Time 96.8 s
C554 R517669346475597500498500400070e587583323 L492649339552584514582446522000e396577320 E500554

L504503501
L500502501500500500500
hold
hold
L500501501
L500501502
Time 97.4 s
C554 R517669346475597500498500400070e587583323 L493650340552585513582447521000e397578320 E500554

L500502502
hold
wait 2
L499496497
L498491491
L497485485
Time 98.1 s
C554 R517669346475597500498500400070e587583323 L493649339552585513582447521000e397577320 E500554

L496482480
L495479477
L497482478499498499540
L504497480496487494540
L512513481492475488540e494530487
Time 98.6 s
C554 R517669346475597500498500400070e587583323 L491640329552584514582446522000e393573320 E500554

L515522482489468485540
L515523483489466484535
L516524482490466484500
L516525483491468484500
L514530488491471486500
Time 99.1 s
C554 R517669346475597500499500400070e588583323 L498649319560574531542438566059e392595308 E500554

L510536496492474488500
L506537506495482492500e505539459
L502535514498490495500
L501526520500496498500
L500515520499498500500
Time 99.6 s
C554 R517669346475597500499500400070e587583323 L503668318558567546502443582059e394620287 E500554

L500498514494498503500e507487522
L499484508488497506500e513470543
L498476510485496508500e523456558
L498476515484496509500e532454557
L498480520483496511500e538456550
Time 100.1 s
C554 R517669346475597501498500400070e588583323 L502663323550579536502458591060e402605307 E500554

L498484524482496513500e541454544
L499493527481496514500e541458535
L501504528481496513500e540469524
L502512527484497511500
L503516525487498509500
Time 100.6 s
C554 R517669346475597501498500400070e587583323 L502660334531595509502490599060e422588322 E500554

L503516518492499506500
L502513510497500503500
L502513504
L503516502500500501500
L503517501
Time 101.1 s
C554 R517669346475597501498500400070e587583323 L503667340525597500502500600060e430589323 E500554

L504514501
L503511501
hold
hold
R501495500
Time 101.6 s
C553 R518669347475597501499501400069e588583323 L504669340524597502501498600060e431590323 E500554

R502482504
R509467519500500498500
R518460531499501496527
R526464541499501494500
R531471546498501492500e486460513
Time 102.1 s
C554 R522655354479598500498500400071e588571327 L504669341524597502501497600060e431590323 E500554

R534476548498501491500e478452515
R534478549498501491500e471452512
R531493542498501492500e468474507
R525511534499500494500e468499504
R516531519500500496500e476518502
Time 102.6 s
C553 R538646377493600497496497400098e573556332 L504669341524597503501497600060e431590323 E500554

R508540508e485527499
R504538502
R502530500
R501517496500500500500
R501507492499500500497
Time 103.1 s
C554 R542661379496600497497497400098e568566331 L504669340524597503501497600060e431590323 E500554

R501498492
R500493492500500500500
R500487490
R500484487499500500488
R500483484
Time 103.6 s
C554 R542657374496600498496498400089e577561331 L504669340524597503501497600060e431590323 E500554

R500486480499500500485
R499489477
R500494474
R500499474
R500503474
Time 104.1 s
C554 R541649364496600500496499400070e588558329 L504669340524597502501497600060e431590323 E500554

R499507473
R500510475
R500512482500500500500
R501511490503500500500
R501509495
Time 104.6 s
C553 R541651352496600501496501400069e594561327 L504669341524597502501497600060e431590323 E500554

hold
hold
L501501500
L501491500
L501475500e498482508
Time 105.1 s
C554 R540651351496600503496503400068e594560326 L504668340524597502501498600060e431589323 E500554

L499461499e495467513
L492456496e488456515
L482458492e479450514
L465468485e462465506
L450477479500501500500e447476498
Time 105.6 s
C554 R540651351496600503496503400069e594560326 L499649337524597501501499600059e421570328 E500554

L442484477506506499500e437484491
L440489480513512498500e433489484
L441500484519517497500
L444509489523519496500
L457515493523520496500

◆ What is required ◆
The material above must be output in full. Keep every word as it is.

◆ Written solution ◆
Time 96.8 s
C554 R517669346475597500498500400070e587583323 L492649339552584514582446522000e396577320 E500554

L504503501
L500502501500500500500
hold
hold
L500501501
L500501502
Time 97.4 s
C554 R517669346475597500498500400070e587583323 L493650340552585513582447521000e397578320 E500554

L500502502
hold
wait 2
L499496497
L498491491
L497485485
Time 98.1 s
C554 R517669346475597500498500400070e587583323 L493649339552585513582447521000e397577320 E500554

L496482480
L495479477
L497482478499498499540
L504497480496487494540
L512513481492475488540e494530487
Time 98.6 s
C554 R517669346475597500498500400070e587583323 L491640329552584514582446522000e393573320 E500554

L515522482489468485540
L515523483489466484535
L516524482490466484500
L516525483491468484500
L514530488491471486500
Time 99.1 s
C554 R517669346475597500499500400070e588583323 L498649319560574531542438566059e392595308 E500554

L510536496492474488500
L506537506495482492500e505539459
L502535514498490495500
L501526520500496498500
L500515520499498500500
Time 99.6 s
C554 R517669346475597500499500400070e587583323 L503668318558567546502443582059e394620287 E500554

L500498514494498503500e507487522
L499484508488497506500e513470543
L498476510485496508500e523456558
L498476515484496509500e532454557
L498480520483496511500e538456550
Time 100.1 s
C554 R517669346475597501498500400070e588583323 L502663323550579536502458591060e402605307 E500554

L498484524482496513500e541454544
L499493527481496514500e541458535
L501504528481496513500e540469524
L502512527484497511500
L503516525487498509500
Time 100.6 s
C554 R517669346475597501498500400070e587583323 L502660334531595509502490599060e422588322 E500554

L503516518492499506500
L502513510497500503500
L502513504
L503516502500500501500
L503517501
Time 101.1 s
C554 R517669346475597501498500400070e587583323 L503667340525597500502500600060e430589323 E500554

L504514501
L503511501
hold
hold
R501495500
Time 101.6 s
C553 R518669347475597501499501400069e588583323 L504669340524597502501498600060e431590323 E500554

R502482504
R509467519500500498500
R518460531499501496527
R526464541499501494500
R531471546498501492500e486460513
Time 102.1 s
C554 R522655354479598500498500400071e588571327 L504669341524597502501497600060e431590323 E500554

R534476548498501491500e478452515
R534478549498501491500e471452512
R531493542498501492500e468474507
R525511534499500494500e468499504
R516531519500500496500e476518502
Time 102.6 s
C553 R538646377493600497496497400098e573556332 L504669341524597503501497600060e431590323 E500554

R508540508e485527499
R504538502
R502530500
R501517496500500500500
R501507492499500500497
Time 103.1 s
C554 R542661379496600497497497400098e568566331 L504669340524597503501497600060e431590323 E500554

R501498492
R500493492500500500500
R500487490
R500484487499500500488
R500483484
Time 103.6 s
C554 R542657374496600498496498400089e577561331 L504669340524597503501497600060e431590323 E500554

R500486480499500500485
R499489477
R500494474
R500499474
R500503474
Time 104.1 s
C554 R541649364496600500496499400070e588558329 L504669340524597502501497600060e431590323 E500554

R499507473
R500510475
R500512482500500500500
R501511490503500500500
R501509495
Time 104.6 s
C553 R541651352496600501496501400069e594561327 L504669341524597502501497600060e431590323 E500554

hold
hold
L501501500
L501491500
L501475500e498482508
Time 105.1 s
C554 R540651351496600503496503400068e594560326 L504668340524597502501498600060e431589323 E500554

L499461499e495467513
L492456496e488456515
L482458492e479450514
L465468485e462465506
L450477479500501500500e447476498
Time 105.6 s
C554 R540651351496600503496503400069e594560326 L499649337524597501501499600059e421570328 E500554

L442484477506506499500e437484491
L440489480513512498500e433489484
L441500484519517497500
L444509489523519496500
L457515493523520496500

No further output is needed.